The cement industry is a major contributor to global CO₂ emissions. This has driven the need for low-carbon, locally adaptable binder systems. This study develops and evaluates a fully clinker-free pozzolana–lime cement formulated using sawdust ash (SDA) and calcined kaolinitic clay (metakaolin, MK) as complementary supplementary materials. SDA and MK were thermally activated at 600°C to enhance pozzolanic reactivity and combined with hydrated lime to form ternary binders. Mortars were prepared at a constant binder-to-sand-to-water ratio of 1:3:0.8 by blending the powdered constituents, followed by controlled mechanical mixing and casting into 40 × 40 × 160 mm prisms. Specimens were demolded after 48 h and cured initially under high-humidity conditions and subsequently in ambient air to promote both pozzolanic reactions and natural carbonation. Chemical and mineralogical characterization was performed using X-ray fluorescence, X-ray diffraction, and loss on ignition, while pozzolanic activity was assessed through electrical conductivity measurements in saturated calcium hydroxide solutions.
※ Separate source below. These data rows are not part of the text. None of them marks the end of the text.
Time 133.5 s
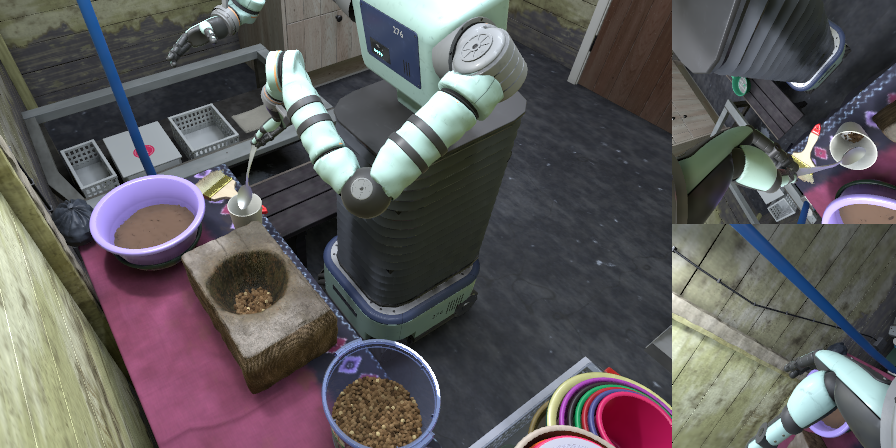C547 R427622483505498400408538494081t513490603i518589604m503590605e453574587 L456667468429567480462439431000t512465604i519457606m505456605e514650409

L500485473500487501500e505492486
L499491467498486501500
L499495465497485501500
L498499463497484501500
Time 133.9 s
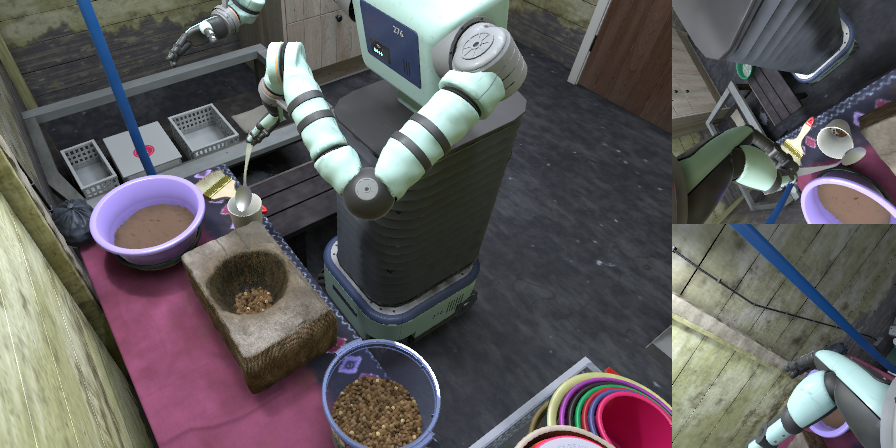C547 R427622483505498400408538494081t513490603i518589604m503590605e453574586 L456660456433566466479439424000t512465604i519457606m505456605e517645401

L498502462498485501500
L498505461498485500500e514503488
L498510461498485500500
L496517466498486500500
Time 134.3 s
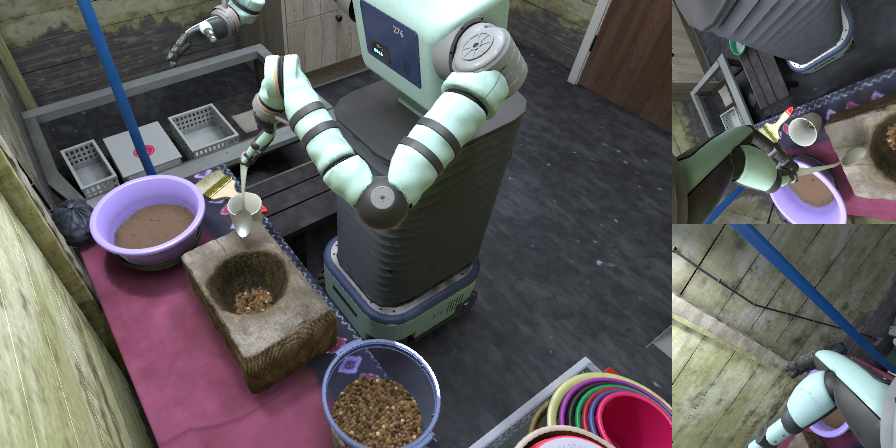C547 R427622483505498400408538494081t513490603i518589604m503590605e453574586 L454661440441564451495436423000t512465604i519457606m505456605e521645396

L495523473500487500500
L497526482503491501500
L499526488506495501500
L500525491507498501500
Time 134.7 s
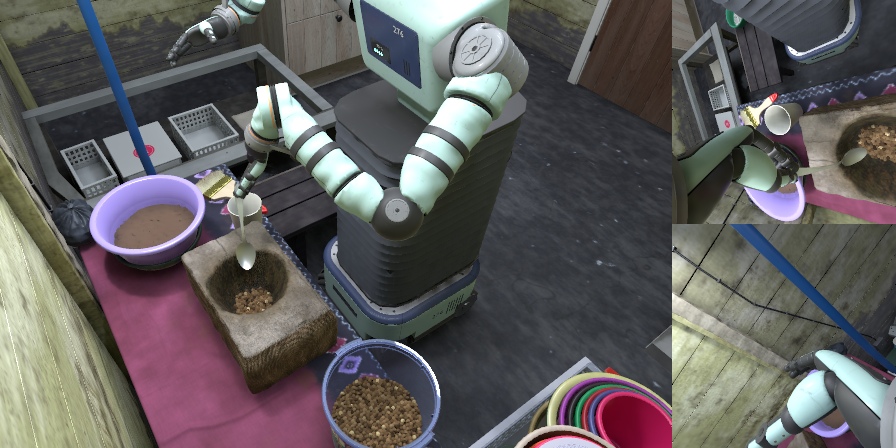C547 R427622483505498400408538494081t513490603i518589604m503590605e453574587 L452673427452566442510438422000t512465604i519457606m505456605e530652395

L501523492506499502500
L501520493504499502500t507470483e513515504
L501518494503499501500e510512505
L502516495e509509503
Hardened mortars were evaluated in terms of density, water absorption at 28 days, and flexural and compressive strength at 28 and 90 days. Results showed that both SDA and MK exhibit measurable pozzolanic activity, with MK providing stable aluminosilicate reactivity and SDA contributing high silica content and alkali-assisted dissolution. Blended mortars demonstrated significantly improved mechanical performance compared with pure lime, achieving compressive strengths up to 7.1 MPa at 90 days for an optimal 50:25:25 (lime:SDA:MK) formulation. Moderate pozzolan contents refined pore structure and reduced water absorption, while excessive replacement reduced density and strength due to calcium deficiency. The findings demonstrate a synergistic interaction between SDA and MK, enabling the formation of strength-contributing phases and supporting the development of a sustainable, low-emission, lime-based binder suitable for structural and non-structural applications.